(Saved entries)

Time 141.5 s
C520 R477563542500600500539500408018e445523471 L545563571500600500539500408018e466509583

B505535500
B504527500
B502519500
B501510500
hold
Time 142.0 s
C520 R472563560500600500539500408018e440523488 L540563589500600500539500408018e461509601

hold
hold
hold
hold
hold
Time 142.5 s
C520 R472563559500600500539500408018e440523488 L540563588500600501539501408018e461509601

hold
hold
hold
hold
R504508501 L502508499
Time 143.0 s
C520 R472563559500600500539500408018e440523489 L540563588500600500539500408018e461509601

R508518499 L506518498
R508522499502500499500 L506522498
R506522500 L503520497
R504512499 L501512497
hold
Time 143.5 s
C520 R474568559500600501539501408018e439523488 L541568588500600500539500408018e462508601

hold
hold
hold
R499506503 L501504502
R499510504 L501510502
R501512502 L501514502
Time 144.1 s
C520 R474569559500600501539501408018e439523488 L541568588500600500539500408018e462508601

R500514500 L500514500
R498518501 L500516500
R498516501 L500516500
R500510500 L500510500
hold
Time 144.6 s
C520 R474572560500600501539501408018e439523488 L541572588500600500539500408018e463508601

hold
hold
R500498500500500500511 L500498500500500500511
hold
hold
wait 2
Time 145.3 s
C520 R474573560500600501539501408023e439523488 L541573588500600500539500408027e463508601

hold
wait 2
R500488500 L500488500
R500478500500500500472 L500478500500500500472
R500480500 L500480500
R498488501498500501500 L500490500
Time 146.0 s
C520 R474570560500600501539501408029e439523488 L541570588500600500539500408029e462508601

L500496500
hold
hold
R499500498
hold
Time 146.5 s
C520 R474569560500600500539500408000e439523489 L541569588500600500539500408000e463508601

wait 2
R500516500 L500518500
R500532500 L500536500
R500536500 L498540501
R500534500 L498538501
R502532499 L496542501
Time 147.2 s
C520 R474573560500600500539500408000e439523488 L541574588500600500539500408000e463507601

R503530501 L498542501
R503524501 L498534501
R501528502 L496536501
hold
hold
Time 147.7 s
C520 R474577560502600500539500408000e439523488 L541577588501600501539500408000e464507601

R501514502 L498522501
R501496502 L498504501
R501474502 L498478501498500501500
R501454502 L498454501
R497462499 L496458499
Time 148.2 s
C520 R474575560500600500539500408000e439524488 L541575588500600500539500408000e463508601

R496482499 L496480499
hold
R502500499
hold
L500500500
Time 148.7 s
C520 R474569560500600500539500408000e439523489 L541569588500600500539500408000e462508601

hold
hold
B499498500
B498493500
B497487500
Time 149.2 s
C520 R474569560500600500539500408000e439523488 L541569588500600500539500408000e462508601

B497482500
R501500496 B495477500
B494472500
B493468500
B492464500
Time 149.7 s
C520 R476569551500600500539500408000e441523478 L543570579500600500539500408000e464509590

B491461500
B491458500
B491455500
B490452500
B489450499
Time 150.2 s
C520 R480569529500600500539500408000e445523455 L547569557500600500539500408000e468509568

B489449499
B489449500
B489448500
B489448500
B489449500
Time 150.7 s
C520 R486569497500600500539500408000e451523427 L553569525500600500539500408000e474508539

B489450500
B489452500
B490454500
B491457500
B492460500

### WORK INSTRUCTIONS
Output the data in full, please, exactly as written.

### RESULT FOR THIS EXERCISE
Time 141.5 s
C520 R477563542500600500539500408018e445523471 L545563571500600500539500408018e466509583

B505535500
B504527500
B502519500
B501510500
hold
Time 142.0 s
C520 R472563560500600500539500408018e440523488 L540563589500600500539500408018e461509601

hold
hold
hold
hold
hold
Time 142.5 s
C520 R472563559500600500539500408018e440523488 L540563588500600501539501408018e461509601

hold
hold
hold
hold
R504508501 L502508499
Time 143.0 s
C520 R472563559500600500539500408018e440523489 L540563588500600500539500408018e461509601

R508518499 L506518498
R508522499502500499500 L506522498
R506522500 L503520497
R504512499 L501512497
hold
Time 143.5 s
C520 R474568559500600501539501408018e439523488 L541568588500600500539500408018e462508601

hold
hold
hold
R499506503 L501504502
R499510504 L501510502
R501512502 L501514502
Time 144.1 s
C520 R474569559500600501539501408018e439523488 L541568588500600500539500408018e462508601

R500514500 L500514500
R498518501 L500516500
R498516501 L500516500
R500510500 L500510500
hold
Time 144.6 s
C520 R474572560500600501539501408018e439523488 L541572588500600500539500408018e463508601

hold
hold
R500498500500500500511 L500498500500500500511
hold
hold
wait 2
Time 145.3 s
C520 R474573560500600501539501408023e439523488 L541573588500600500539500408027e463508601

hold
wait 2
R500488500 L500488500
R500478500500500500472 L500478500500500500472
R500480500 L500480500
R498488501498500501500 L500490500
Time 146.0 s
C520 R474570560500600501539501408029e439523488 L541570588500600500539500408029e462508601

L500496500
hold
hold
R499500498
hold
Time 146.5 s
C520 R474569560500600500539500408000e439523489 L541569588500600500539500408000e463508601

wait 2
R500516500 L500518500
R500532500 L500536500
R500536500 L498540501
R500534500 L498538501
R502532499 L496542501
Time 147.2 s
C520 R474573560500600500539500408000e439523488 L541574588500600500539500408000e463507601

R503530501 L498542501
R503524501 L498534501
R501528502 L496536501
hold
hold
Time 147.7 s
C520 R474577560502600500539500408000e439523488 L541577588501600501539500408000e464507601

R501514502 L498522501
R501496502 L498504501
R501474502 L498478501498500501500
R501454502 L498454501
R497462499 L496458499
Time 148.2 s
C520 R474575560500600500539500408000e439524488 L541575588500600500539500408000e463508601

R496482499 L496480499
hold
R502500499
hold
L500500500
Time 148.7 s
C520 R474569560500600500539500408000e439523489 L541569588500600500539500408000e462508601

hold
hold
B499498500
B498493500
B497487500
Time 149.2 s
C520 R474569560500600500539500408000e439523488 L541569588500600500539500408000e462508601

B497482500
R501500496 B495477500
B494472500
B493468500
B492464500
Time 149.7 s
C520 R476569551500600500539500408000e441523478 L543570579500600500539500408000e464509590

B491461500
B491458500
B491455500
B490452500
B489450499
Time 150.2 s
C520 R480569529500600500539500408000e445523455 L547569557500600500539500408000e468509568

B489449499
B489449500
B489448500
B489448500
B489449500
Time 150.7 s
C520 R486569497500600500539500408000e451523427 L553569525500600500539500408000e474508539

B489450500
B489452500
B490454500
B491457500
B492460500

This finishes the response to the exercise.